It's only one day into the weekend, but I wouldn't be surprised if HEALTH walk with this year's Weirdest Band at Bumbershoot honors, an always coveted title, and one that the fest allows by every year booking at least a couple truly odd acts amidst all the family-friendly folk rock. IT was a HEALTH show: the lanky Asian dude flopped around with a mic hooked up to effects pedals, the drummer rolled out pounding tribal beats, the guitars sounded like shuddering smears of multi-colored feedback, the band went from gentle drones to outbursts of punk thrash to weird, moody grooves, and it was all loud and all good.

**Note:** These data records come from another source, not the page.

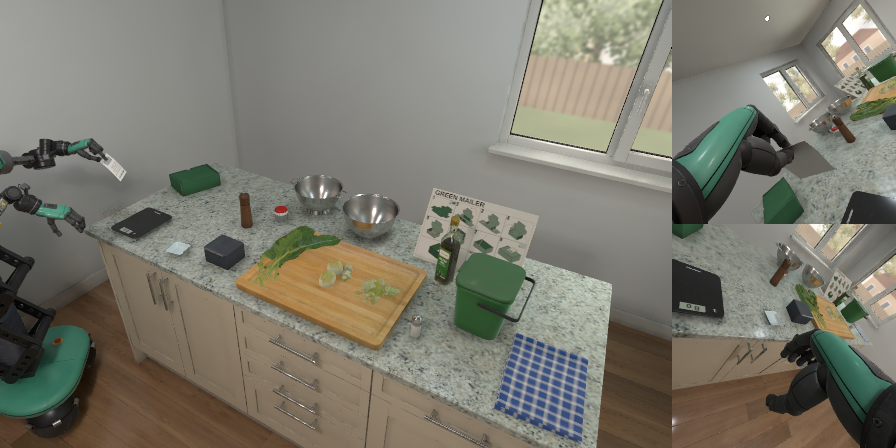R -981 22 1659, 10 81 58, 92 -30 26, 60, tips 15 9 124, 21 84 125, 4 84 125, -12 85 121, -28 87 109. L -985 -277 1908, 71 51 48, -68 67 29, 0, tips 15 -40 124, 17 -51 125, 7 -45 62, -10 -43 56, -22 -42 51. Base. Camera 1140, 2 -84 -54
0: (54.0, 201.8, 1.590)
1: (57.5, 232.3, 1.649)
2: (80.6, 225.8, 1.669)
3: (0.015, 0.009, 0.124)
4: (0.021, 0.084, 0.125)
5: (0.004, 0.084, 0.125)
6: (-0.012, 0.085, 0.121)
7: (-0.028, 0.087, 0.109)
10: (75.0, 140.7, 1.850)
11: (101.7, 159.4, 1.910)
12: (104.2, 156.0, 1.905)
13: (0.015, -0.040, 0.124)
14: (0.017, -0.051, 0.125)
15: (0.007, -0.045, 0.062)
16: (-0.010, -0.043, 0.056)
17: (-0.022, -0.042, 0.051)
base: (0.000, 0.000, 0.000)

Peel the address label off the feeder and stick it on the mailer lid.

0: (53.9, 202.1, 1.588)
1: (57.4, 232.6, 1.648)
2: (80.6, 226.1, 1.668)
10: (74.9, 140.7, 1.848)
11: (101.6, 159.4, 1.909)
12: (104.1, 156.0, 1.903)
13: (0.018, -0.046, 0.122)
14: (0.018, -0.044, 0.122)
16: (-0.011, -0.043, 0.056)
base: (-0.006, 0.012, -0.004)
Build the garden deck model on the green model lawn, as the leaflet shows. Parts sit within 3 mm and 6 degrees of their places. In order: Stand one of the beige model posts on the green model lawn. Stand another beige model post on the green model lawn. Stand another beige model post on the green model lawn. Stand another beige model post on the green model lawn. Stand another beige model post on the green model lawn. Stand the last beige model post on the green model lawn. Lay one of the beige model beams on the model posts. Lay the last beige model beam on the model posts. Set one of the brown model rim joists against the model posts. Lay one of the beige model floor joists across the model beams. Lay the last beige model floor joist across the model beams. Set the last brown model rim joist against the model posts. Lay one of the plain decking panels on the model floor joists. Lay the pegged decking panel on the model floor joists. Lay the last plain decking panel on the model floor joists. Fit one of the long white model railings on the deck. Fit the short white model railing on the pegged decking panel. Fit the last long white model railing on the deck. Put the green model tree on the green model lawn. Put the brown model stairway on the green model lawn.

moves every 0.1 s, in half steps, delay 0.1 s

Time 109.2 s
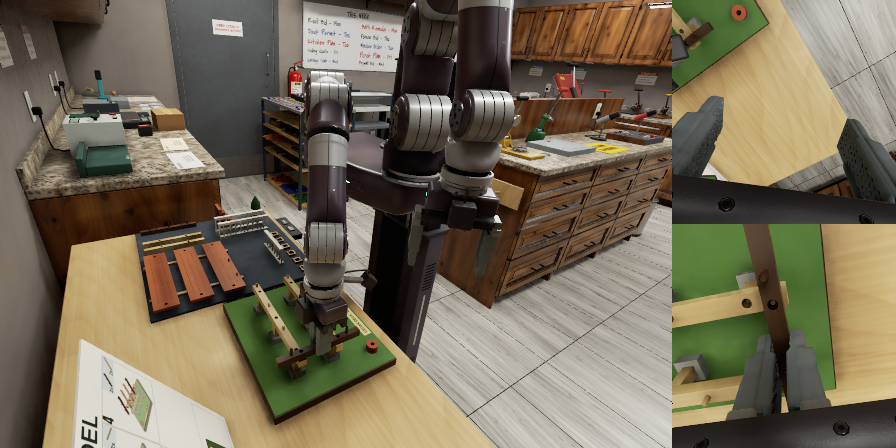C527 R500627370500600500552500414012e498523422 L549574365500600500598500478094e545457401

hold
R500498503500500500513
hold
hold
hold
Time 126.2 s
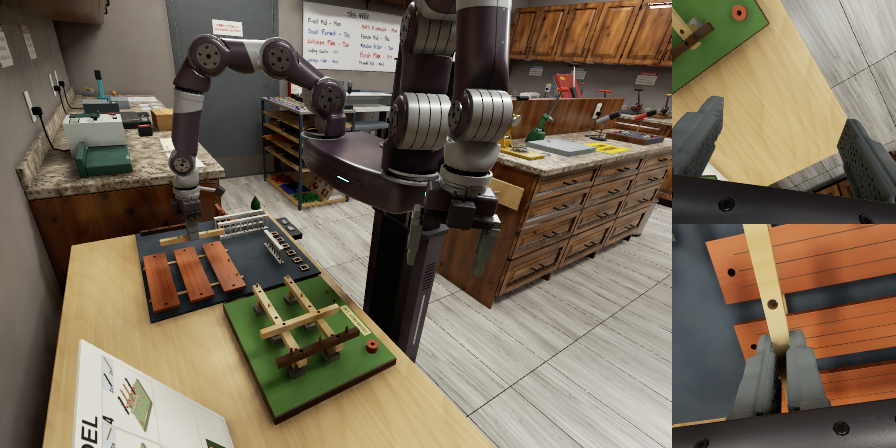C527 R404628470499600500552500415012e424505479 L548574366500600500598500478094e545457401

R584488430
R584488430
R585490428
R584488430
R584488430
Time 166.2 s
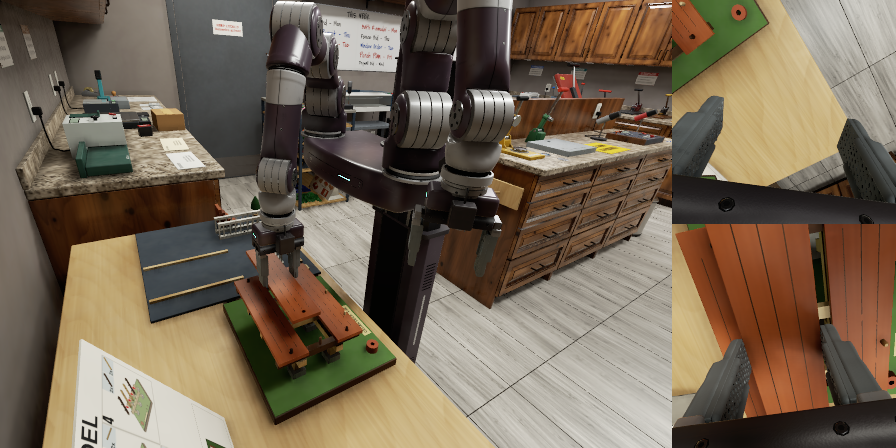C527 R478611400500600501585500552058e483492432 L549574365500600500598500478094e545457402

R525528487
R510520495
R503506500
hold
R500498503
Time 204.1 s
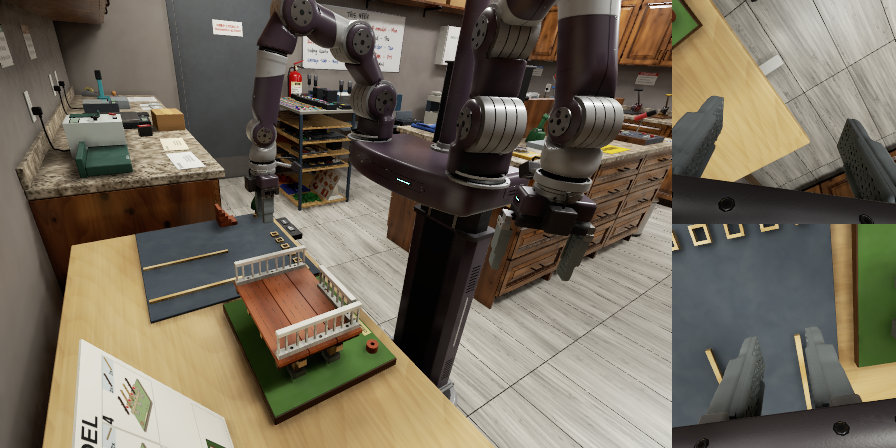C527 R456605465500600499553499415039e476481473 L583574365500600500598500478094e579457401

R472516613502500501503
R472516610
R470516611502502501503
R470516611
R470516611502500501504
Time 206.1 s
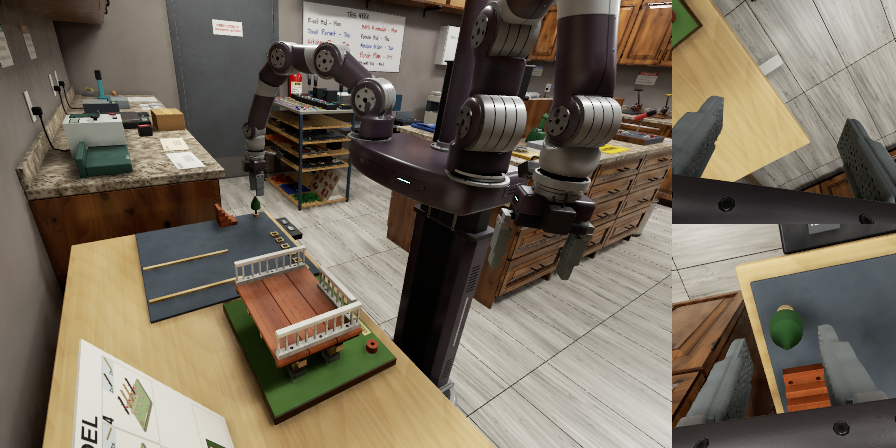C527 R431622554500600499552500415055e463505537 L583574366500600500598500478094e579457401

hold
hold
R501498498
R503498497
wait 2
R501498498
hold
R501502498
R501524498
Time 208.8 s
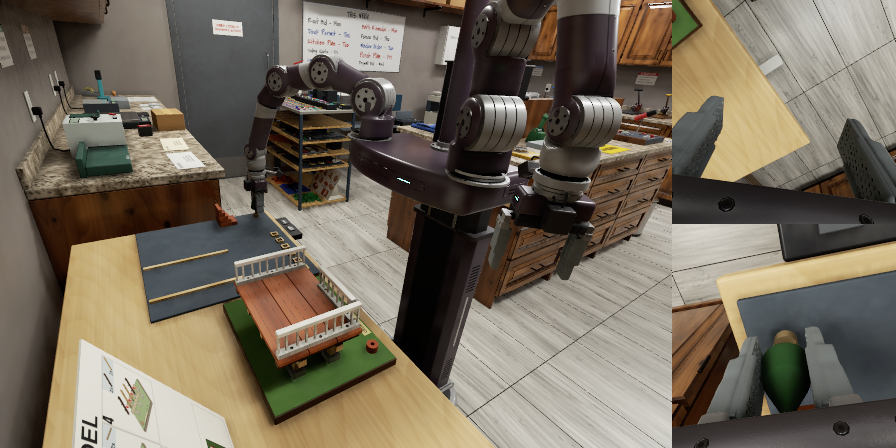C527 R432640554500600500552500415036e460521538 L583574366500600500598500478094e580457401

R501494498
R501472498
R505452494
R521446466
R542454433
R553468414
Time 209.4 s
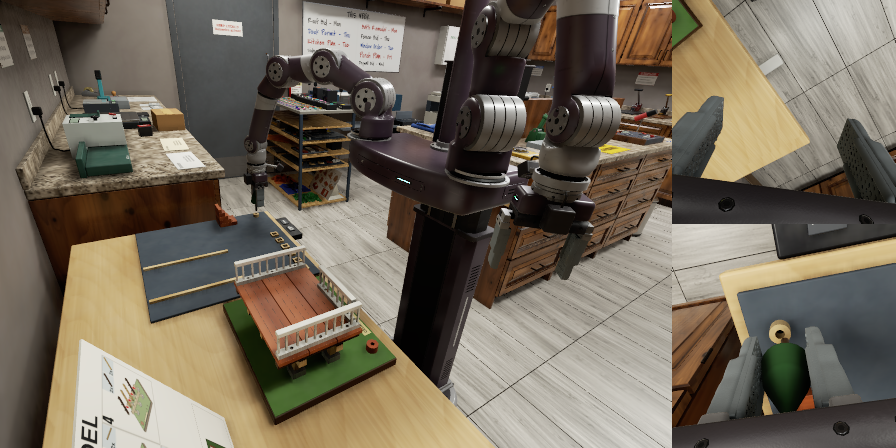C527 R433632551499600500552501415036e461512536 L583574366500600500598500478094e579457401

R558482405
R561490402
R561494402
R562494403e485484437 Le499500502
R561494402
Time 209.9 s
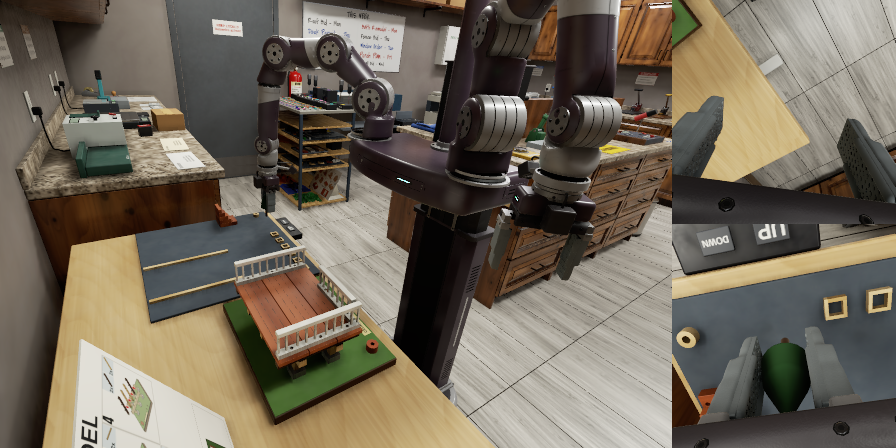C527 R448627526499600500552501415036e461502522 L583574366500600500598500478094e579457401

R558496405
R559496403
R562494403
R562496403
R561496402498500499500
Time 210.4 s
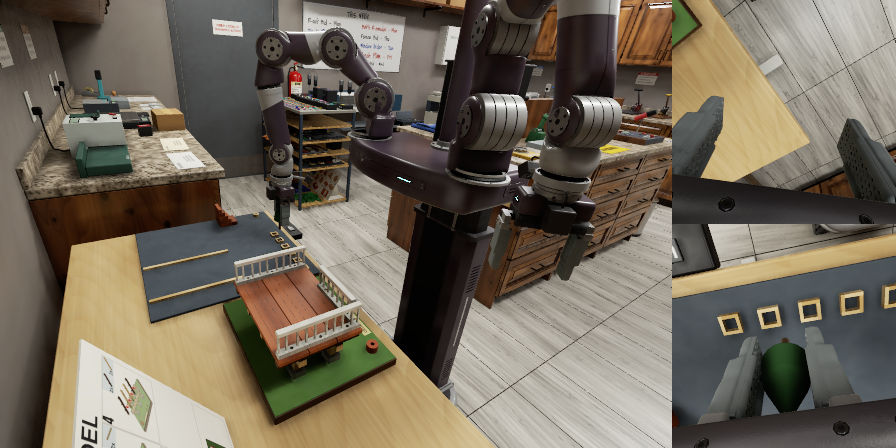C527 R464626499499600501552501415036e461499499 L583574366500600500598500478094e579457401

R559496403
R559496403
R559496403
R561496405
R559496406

Cool dads hung out with their mohawked kids in what used to be the Fun Forest, underneath the trippiest building at the Center.
Passing by the same stage, later in the day, a 30-second review of This Providence: Those are some real, real pretty-boys; the song I heard kinda sound like Saves the Day doing a ballad.
The child in the red pants and the blue shirt spazzing out on the lawn to Balkan Beat Box wins the award for best dance moves of the day (sorry, hippie twirler brigade).

The Raveonettes do one thing—J&MC-style feedback pop—but damn do they do it pretty much perfectly. "Last Dance" sounded fucking fantastic. I need to spend some more time with their last album.
I could only take about three songs of Bob Dylan. There, now I've checked him off my list. I can tell the kids I never have that I saw the man. They'll love that story. Dylan's band sounded just fine, the way you'd expect a really solid Nashville session band to sound, and Dylan sounded fine playing the organ, but—DUH—his voice, never really the thing to recommend him, is all but fucking shot. He sounded like your ornery grandfather who just had a stroke, yelling at you about God knows what. He makes Tom Waits, Cookie Monster, and Diane Rehms all sound like that thing where you make your computer speak. You could not do an impression of him that sounded sadder and weirder and funnier than he actually sounded. His records remain indelible, of course, but In the year 2010, the Raveonettes are a better show than Bob Dylan.